Шелк отбросил веревку и посмотрел, как она падает на палубу.

— У нас опять есть вес.

— Ага, я знаю. То есть «да».

— Я должен был бы подумать получше, прежде чем сказать, но я нахожу это возбуждающим. Когда мы прилетели и смогли плавать — смогли летать, до известной степени, особенно после того, как Скиахан снабдил нас силовыми модулями, — я тоже нашел это возбуждающим. Похоже, я противоречу сам себе.

Рог посмотрел на Крапиву, которая сказала:

— Я так не думаю.

— Мне не так-то легко осмыслить происходящее и еще труднее объяснить свои мысли. Скиахан — летун, он любит полеты и оправданно гордится крыльями и особым статусом среди Экипажа. До тех пор, пока мы не попали сюда, я был уверен, что понимаю его чувства.

Рог озадаченно посмотрел на него:

— Здесь все летают, кальде.

— Вот именно. Они и должны, и мы тоже летали, как они. Или плавали. Быть может, «плавать» — термин получше. Это так просто, что мы, все трое, плавали без всяких модулей; но мы плавали под опустившейся тенью, которая никогда не принесет ночь и никогда не поднимется, чтобы принести новый день.

— Он принесет нас в день. — Рог показал на заполнившее все небо коричневое тело дирижабля.

— Мы долетали до подножий Гор, Которые Выглядят Горами, — сказал Шелк. — Однако если бы мы попытались плыть дальше, мы бы сели на землю. Но Скиахан летает над этими холмами, через горы… или планирует от долины к долине, если захочет.

— Птица летать!

— Да. Скиахан летал, как Орев или та орлица, которая сбила бедного Улара. Я ощутил настоящий вкус полета, когда пилотировал дирижабль. — На мгновение лицо Шелка осветилось улыбкой.

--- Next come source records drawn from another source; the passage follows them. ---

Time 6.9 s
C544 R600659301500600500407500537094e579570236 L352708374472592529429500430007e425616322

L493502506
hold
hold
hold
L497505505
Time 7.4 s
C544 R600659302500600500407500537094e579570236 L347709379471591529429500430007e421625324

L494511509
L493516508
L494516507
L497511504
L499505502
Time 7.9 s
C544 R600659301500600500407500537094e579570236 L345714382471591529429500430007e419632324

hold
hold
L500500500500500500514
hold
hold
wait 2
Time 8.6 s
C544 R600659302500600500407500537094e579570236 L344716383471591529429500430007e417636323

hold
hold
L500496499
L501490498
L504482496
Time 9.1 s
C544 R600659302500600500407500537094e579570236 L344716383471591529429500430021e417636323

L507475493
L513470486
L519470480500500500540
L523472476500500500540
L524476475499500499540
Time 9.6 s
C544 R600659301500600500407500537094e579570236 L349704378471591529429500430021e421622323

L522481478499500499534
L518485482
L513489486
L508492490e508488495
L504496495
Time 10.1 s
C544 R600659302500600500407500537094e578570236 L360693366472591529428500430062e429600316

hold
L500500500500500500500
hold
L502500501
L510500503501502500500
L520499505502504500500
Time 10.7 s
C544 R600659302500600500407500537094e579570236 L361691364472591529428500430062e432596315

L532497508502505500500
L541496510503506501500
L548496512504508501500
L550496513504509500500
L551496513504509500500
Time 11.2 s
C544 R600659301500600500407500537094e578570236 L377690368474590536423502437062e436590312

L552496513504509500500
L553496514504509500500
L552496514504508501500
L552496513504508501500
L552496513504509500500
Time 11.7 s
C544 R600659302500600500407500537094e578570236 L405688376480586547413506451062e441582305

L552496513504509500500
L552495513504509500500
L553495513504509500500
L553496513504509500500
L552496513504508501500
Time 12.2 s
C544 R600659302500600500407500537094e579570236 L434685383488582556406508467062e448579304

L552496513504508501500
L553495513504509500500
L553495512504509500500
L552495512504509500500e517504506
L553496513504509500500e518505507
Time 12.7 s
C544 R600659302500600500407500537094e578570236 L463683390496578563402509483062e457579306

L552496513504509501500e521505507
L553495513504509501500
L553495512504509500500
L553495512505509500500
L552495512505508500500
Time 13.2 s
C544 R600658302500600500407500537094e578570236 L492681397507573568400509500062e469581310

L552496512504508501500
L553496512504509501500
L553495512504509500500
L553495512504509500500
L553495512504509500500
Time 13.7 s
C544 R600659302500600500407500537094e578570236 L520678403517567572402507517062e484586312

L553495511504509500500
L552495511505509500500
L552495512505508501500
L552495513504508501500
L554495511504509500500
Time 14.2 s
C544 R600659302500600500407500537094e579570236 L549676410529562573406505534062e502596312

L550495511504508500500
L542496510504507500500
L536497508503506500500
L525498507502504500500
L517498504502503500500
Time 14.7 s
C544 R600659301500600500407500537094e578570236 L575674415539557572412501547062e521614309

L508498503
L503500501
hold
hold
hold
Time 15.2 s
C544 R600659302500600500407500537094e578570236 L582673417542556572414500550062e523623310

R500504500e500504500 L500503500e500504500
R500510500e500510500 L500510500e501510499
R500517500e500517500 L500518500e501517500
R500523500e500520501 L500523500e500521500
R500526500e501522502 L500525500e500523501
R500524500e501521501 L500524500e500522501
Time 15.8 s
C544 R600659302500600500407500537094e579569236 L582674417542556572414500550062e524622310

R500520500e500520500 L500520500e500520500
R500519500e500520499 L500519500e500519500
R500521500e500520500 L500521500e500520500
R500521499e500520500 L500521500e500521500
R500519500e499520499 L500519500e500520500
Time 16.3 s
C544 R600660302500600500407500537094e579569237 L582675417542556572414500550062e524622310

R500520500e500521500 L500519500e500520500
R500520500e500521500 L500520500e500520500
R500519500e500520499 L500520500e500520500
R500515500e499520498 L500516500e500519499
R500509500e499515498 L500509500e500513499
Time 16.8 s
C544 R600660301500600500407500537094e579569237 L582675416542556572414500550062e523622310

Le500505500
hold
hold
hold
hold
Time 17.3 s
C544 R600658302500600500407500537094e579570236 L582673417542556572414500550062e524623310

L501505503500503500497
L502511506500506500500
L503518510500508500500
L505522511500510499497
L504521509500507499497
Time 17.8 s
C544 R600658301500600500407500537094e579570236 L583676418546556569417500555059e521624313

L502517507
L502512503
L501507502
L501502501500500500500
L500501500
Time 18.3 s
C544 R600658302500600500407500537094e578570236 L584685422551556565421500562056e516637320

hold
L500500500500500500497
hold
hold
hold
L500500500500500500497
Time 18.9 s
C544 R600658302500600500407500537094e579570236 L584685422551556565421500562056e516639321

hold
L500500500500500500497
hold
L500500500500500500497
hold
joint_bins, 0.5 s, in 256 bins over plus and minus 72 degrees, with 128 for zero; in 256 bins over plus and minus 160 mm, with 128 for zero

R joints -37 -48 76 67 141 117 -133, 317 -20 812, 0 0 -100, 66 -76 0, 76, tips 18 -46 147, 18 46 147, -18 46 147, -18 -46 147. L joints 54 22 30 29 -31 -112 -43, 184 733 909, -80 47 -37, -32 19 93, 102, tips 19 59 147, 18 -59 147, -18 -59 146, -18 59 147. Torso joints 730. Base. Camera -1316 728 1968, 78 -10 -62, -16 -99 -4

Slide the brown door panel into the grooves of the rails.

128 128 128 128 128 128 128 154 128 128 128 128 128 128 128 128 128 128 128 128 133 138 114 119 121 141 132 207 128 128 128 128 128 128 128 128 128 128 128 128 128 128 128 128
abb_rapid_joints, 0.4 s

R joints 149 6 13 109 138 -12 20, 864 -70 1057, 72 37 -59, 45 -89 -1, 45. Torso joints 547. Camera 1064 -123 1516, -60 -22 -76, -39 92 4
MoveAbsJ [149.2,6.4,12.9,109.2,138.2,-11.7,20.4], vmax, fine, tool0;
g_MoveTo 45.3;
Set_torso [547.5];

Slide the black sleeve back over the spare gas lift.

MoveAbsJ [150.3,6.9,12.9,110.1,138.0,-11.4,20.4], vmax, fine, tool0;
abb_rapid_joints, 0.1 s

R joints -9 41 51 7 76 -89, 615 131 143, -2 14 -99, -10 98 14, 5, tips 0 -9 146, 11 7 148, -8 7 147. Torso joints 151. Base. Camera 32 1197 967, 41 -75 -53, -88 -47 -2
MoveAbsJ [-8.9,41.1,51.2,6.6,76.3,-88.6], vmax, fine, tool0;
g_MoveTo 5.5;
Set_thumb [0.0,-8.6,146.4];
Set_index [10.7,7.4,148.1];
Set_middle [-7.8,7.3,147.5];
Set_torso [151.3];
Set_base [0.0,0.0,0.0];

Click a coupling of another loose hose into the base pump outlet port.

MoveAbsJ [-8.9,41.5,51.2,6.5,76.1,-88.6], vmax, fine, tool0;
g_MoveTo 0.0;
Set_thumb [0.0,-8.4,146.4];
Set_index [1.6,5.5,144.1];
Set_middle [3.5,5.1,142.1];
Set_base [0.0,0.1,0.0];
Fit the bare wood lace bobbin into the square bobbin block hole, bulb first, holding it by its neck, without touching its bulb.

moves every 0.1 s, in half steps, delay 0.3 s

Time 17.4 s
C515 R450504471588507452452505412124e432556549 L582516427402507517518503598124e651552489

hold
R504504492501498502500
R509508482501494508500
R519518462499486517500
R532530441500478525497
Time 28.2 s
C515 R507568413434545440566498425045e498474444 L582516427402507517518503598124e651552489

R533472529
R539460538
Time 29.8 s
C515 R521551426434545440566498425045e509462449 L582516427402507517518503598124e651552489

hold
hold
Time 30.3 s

Из люка вынырнула голова Сабы:

— Привет, кальде! Не хотите ли снять показания?

— Я не знаю, как.

Она легко перемахнула на палубу.

— А я знаю, и у меня есть угломер, так что я покажу вам. Пока еще рано, но я хотела забраться сюда пораньше, чтобы не карабкаться. — Она хихикнула. — Я слышала, как вы говорили о полетах. Я командую тысячью птеротруперов, но не могу летать, как они. И вы не можете — мы оба слишком тяжелые. Даже этой девочке придется слегка похудеть, прежде чем ее допустят.

— Я собирался объяснить Рогу и Крапиве, что, хотя крылья чудесны — они, откровенно говоря, настоящее чудо, — ноги тоже чудесны. Если бы доктор Журавль остался в живых, он мог бы ампутировать мне ноги, и тогда я стал бы достаточно легким, чтобы летать как ваши птеротруперы или, возможно, даже как Скиахан; но, хотя я и завидую им, я бы не захотел, чтобы Журавль это сделал. Да, было бы чудесно летать, как они, так что нет ничего удивительного, что мы завидуем им; но представьте себе, как человек, лишившийся ног, завидует нам.